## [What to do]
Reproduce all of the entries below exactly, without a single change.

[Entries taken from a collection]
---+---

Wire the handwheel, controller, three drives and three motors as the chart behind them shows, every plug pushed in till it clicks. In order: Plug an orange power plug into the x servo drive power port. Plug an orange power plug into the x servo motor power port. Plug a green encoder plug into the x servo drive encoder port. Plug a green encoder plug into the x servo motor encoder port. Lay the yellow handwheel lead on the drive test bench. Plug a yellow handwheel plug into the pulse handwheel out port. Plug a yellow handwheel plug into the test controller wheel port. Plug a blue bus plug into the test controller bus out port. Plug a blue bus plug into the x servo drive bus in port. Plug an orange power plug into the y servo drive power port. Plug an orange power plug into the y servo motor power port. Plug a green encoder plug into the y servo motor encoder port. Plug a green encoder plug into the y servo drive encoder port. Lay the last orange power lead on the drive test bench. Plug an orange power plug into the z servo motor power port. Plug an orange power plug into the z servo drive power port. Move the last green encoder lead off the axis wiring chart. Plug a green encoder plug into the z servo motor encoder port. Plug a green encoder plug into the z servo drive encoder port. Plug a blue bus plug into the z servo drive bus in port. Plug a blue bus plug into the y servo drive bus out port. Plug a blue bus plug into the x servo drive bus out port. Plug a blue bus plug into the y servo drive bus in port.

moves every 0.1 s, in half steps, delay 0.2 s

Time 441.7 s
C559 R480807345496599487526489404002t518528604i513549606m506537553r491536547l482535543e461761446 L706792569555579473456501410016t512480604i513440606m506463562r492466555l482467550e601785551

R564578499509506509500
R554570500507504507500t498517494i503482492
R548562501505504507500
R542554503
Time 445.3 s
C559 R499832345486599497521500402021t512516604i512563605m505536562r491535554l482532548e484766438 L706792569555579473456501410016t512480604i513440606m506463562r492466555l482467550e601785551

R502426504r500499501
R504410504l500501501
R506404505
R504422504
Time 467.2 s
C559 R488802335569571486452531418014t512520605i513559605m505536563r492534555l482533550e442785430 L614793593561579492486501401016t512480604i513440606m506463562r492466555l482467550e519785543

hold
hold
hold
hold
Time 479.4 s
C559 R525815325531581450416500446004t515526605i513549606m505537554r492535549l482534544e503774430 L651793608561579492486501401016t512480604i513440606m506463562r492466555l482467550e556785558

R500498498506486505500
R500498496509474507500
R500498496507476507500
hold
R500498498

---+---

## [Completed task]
Wire the handwheel, controller, three drives and three motors as the chart behind them shows, every plug pushed in till it clicks. In order: Plug an orange power plug into the x servo drive power port. Plug an orange power plug into the x servo motor power port. Plug a green encoder plug into the x servo drive encoder port. Plug a green encoder plug into the x servo motor encoder port. Lay the yellow handwheel lead on the drive test bench. Plug a yellow handwheel plug into the pulse handwheel out port. Plug a yellow handwheel plug into the test controller wheel port. Plug a blue bus plug into the test controller bus out port. Plug a blue bus plug into the x servo drive bus in port. Plug an orange power plug into the y servo drive power port. Plug an orange power plug into the y servo motor power port. Plug a green encoder plug into the y servo motor encoder port. Plug a green encoder plug into the y servo drive encoder port. Lay the last orange power lead on the drive test bench. Plug an orange power plug into the z servo motor power port. Plug an orange power plug into the z servo drive power port. Move the last green encoder lead off the axis wiring chart. Plug a green encoder plug into the z servo motor encoder port. Plug a green encoder plug into the z servo drive encoder port. Plug a blue bus plug into the z servo drive bus in port. Plug a blue bus plug into the y servo drive bus out port. Plug a blue bus plug into the x servo drive bus out port. Plug a blue bus plug into the y servo drive bus in port.

moves every 0.1 s, in half steps, delay 0.2 s

Time 441.7 s
C559 R480807345496599487526489404002t518528604i513549606m506537553r491536547l482535543e461761446 L706792569555579473456501410016t512480604i513440606m506463562r492466555l482467550e601785551

R564578499509506509500
R554570500507504507500t498517494i503482492
R548562501505504507500
R542554503
Time 445.3 s
C559 R499832345486599497521500402021t512516604i512563605m505536562r491535554l482532548e484766438 L706792569555579473456501410016t512480604i513440606m506463562r492466555l482467550e601785551

R502426504r500499501
R504410504l500501501
R506404505
R504422504
Time 467.2 s
C559 R488802335569571486452531418014t512520605i513559605m505536563r492534555l482533550e442785430 L614793593561579492486501401016t512480604i513440606m506463562r492466555l482467550e519785543

hold
hold
hold
hold
Time 479.4 s
C559 R525815325531581450416500446004t515526605i513549606m505537554r492535549l482534544e503774430 L651793608561579492486501401016t512480604i513440606m506463562r492466555l482467550e556785558

R500498498506486505500
R500498496509474507500
R500498496507476507500
hold
R500498498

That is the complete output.